We’re so happy for you that the Grossman / Morris-Smith release Curious Music is out in the world. We’ve been listening to it a lot, it’s incredibly beautiful. It’s pretty magical-sounding.

JAI K MORRIS-SMITH: Thank you. Michael and I used the word magical a lot while we were making it. We would have these moments where we would try to introduce certain ideas while we were composing it. A lot of those ideas wouldn’t actually work, so we’d construct a different way to go through a certain segment. Basically, in a way, one of the sides, when we’d try to introduce ideas that were preconceived, the track would reject those forced ideas. We were continually working with the track, it was strange. It was possibly the most fun that I have had in a studio recording music.

I love how the tracks unfold and reveal itself to you in realtime.

JKM-S: It felt like it was writing itself, so we kept having to follow it rather than getting stuck with the ideas that we had. A lot of them were great ideas, but it just became it’s own thing and we had to work with it.
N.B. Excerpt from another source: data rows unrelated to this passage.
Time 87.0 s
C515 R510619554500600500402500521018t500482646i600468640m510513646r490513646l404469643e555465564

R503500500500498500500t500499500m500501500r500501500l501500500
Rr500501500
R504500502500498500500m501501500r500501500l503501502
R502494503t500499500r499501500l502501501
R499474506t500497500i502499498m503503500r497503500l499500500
It blew my mind, because when I initially listened to it, I didn’t realise that it was made by only using guitars.

JKM-S: Yeah, yeah.

When listening to music for the first time I try not to read anything about it. I like to experience the music itself without any stories or hype colouring how I perceive it, I like to hear it for myself. I was trying to work out the instrumentation you used on it, because there’s so many cool sounds. After listening, I went and read about it and found out it was made with just guitar. That’s amazing.

JKM-S: Thank you.

Initially you were taught guitar by your dad when you were really young, right?

JKM-S: I guess. I have a photo of me in South America in 1987. My dad had guitars and played, they were always around the house. I remember I’d pick them up and he’d try to show me things. I thought it was too hard [laughs]. I’ve always been into music because of my mum and dad.

Around the age of 16, my sister came home from school and was like, “We’ve been learning guitar at school.” She showed my dad this little thing that she had learnt. I was blown away. I grabbed the guitar… I think that’s my personality, not that I’m so much an outright competitive person, but when I saw my sister playing it, it really excited me. It showed me that if she could do it, I could do it. I didn’t put it down from that point. We’d play with my dad.

At that time, I’d been skateboarding for a lot of years. Music was a huge part of watching skate videos. When watching them, I would ask my dad, ‘What’s this music?’ He’d pull out a record or a CD. To be honest, I feel really lucky and blessed that both of my parents were really open-minded people and have pretty impressive taste in music. Between my sister coming home and showing us what she learnt and my dad and mum’s music collection, to this day, what I listen to is based on those early experiences. 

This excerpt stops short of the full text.